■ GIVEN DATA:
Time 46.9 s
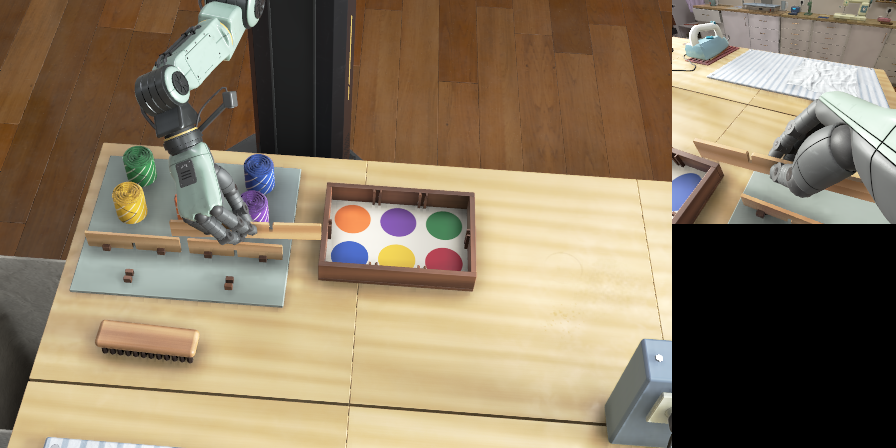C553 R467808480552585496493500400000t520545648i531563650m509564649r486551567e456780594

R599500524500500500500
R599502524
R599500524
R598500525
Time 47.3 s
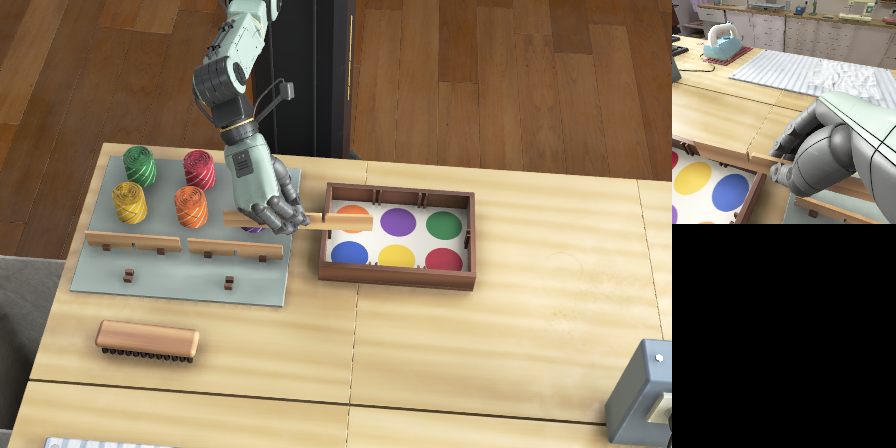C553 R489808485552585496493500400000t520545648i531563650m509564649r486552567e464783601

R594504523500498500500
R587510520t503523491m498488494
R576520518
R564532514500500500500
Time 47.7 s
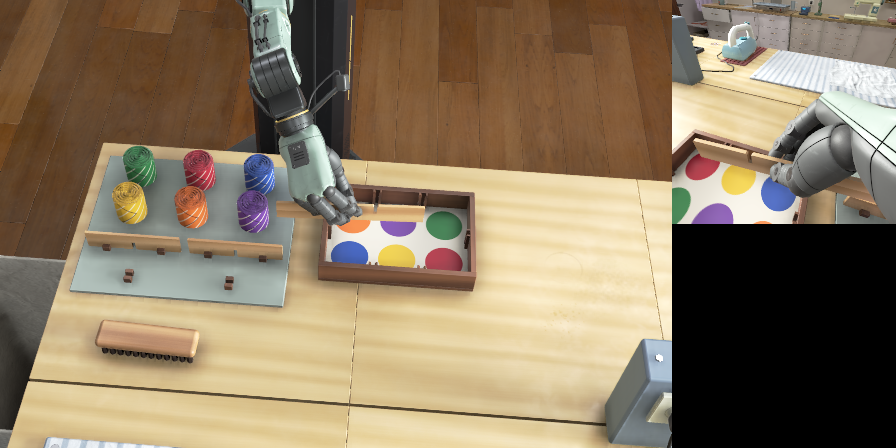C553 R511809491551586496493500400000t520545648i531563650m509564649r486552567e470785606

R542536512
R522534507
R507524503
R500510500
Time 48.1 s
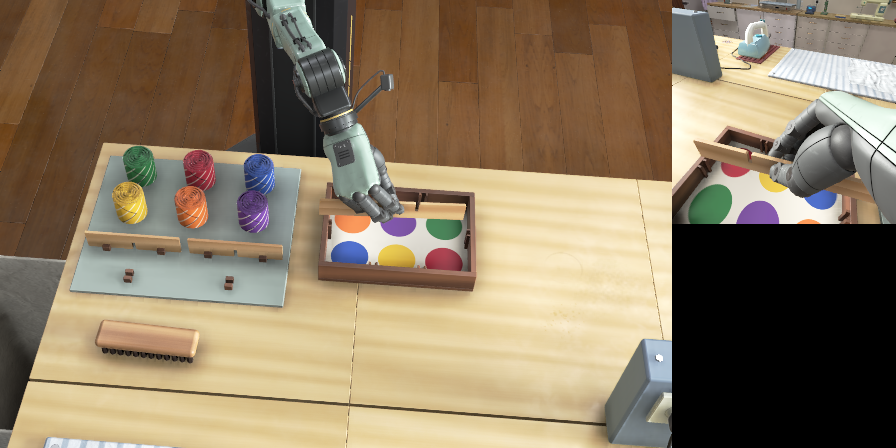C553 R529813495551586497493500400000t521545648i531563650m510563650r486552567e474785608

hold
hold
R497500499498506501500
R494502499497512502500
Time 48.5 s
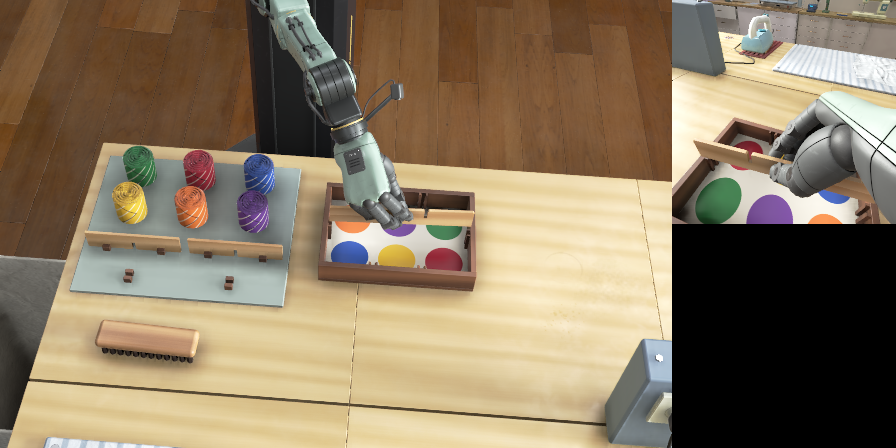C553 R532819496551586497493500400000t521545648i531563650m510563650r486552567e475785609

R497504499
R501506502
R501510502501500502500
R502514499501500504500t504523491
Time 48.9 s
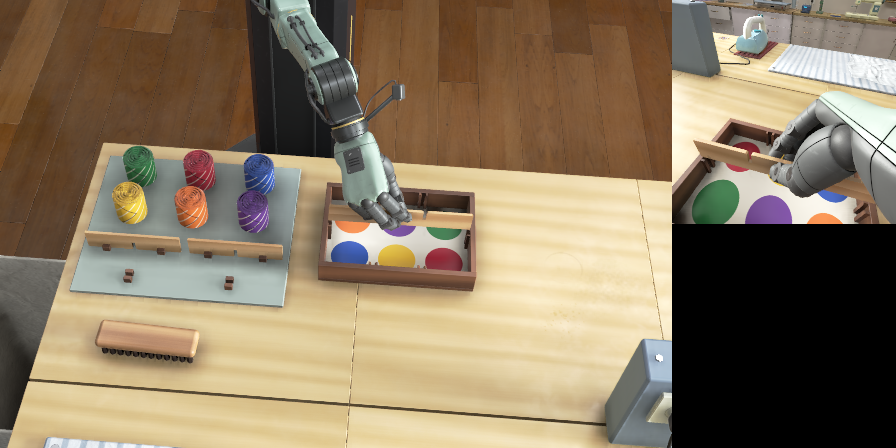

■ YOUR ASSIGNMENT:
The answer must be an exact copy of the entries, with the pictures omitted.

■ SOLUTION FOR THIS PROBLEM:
Time 46.9 s
C553 R467808480552585496493500400000t520545648i531563650m509564649r486551567e456780594

R599500524500500500500
R599502524
R599500524
R598500525
Time 47.3 s
C553 R489808485552585496493500400000t520545648i531563650m509564649r486552567e464783601

R594504523500498500500
R587510520t503523491m498488494
R576520518
R564532514500500500500
Time 47.7 s
C553 R511809491551586496493500400000t520545648i531563650m509564649r486552567e470785606

R542536512
R522534507
R507524503
R500510500
Time 48.1 s
C553 R529813495551586497493500400000t521545648i531563650m510563650r486552567e474785608

hold
hold
R497500499498506501500
R494502499497512502500
Time 48.5 s
C553 R532819496551586497493500400000t521545648i531563650m510563650r486552567e475785609

R497504499
R501506502
R501510502501500502500
R502514499501500504500t504523491
Time 48.9 s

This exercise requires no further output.